Cultural exchange can serve as an even better example. We are glad that all five volumes of the most important literary work of Estonia, ''Truth and Justice'' by Anton Hansen Tammsaare, and the works of our greatest writer today, Jaan Kross, have been published in the Czech language. We remember with gratitude the work the late Vladimir Mačura did with love during several decades in translating Estonian books into the Czech language and offering analysing introductions of our literature.

It is the same the other way round.

Estonian was the fourth foreign language into which ''Švejk'' was translated in the end of the twenties.

I was glad to remind you, Mr. President, already during your visit to Tallinn that 20,000 copies of your play ''Message'' were published in Estonian in 1968.

Translation of Czech literature is a tradition, which lasts thanks to the prolific translator, my friend Leo Metsar, and many others. I am happy that Leo Metsar is also present at this state visit.

No concert season in Estonia passes without Czech music.

This is a serious exchange of spirit, mentality, culture. I would like to emphasise once more that the Republic of Estonia and the Czech Republic have concluded all the basic economic agreements.

In its essence, its deeper meaning, all this is also a political issue. It is an issue that concerns natural connections in present day Europe, the formation of an integral Europe.

I believe, Mr. President, that we can be satisfied with the way things have developed. The European Union has acknowledged our pursuits and we move towards membership. Those who see this process from one side only are wrong.

We will not come to Europe. Both Czechoslovakia and Estonia have always been in Europe. The present developments are not a generous gesture of Europe, but restoration of the integrity of Europe. It has been our tragedy that Stalinist aggression spread like cancer across the borders of its country. But it was also a tragedy for Europe, because it led the life of a one-legged amputee, pretending to be standing on two feet, and it lived in this self-deception for half a century. Therefore the thinking and responsible Europe needs us as much as we need Europe. It is a mutual process.
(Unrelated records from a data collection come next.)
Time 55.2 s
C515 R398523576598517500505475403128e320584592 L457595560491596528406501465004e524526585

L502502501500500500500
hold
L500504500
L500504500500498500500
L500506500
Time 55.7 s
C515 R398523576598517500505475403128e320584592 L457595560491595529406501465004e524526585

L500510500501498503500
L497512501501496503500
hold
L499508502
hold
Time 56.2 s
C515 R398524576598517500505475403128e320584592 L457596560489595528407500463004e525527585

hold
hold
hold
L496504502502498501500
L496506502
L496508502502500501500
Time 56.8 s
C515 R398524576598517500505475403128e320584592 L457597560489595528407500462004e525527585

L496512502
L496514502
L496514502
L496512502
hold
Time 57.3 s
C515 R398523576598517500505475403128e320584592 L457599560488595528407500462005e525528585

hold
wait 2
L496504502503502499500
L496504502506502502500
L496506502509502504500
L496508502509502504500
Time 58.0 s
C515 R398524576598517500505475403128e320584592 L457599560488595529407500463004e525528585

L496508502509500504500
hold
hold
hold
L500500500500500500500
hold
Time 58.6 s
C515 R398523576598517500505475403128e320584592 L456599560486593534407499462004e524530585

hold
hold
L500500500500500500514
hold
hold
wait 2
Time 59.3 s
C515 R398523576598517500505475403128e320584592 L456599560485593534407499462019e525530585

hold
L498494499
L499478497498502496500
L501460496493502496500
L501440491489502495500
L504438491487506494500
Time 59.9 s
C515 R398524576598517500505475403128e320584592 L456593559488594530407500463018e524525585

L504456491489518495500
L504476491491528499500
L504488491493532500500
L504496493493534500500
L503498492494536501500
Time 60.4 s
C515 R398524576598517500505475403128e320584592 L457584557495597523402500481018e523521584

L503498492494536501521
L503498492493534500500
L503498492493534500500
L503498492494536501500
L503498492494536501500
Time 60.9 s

This is why it is so important not to create any artificial additional conditions to integration, and make the decisions about every state according to the initially agreed criteria, and add no new exercises to the homework already done. Formation of new groups for evaluation of the readiness of every state confuses the evaluation criteria. Here, ladies and gentlemen, we cannot forget a simple psychological aspect. It is one thing when a state has not joined the European Union because it has simply not wanted to do so. This is the example of Norway, the example of a state that makes its decisions freely and independently. It is another thing when remaining outside the integrated Europe has been forced on a state, dictated by the Molotov-Ribbentrop Pact and the arbitrary Yalta treaties.

The faster Europe and the entire world manage to get rid of this bad-tasting legacy, the better. It has lasted unbearably long already.

But something has still been achieved by the end of the 20th century. I have always believed in the victory of reason. It is meaningful that I visited your country as a full member of NATO during my first state visit to the Czech Republic, that we will fly to Chesky Krumlov tomorrow; that we will meet members of the Czech armed forces, who are also the soldiers of NATO.

The world is really moving and changing.

I am very pleased that the Czech Republic understands and supports the wish of Estonia to join NATO. This helps to eradicate the grey zones, which, as we know, have never served stability and peace.

Mr. President, ladies and gentlemen.

The Czech Republic has surrounded us with heart-warming hospitality. Thank you again for this.

Please allow me to wish you, President Havel, and your wife strength, health and success on behalf of Mrs. Helle Meri and myself.

Let us raise our glasses to President Václav Havel and Mrs. Dagmar Havlová, whose absence from our company we regret.

To the success and prosperity of the Czech Republic!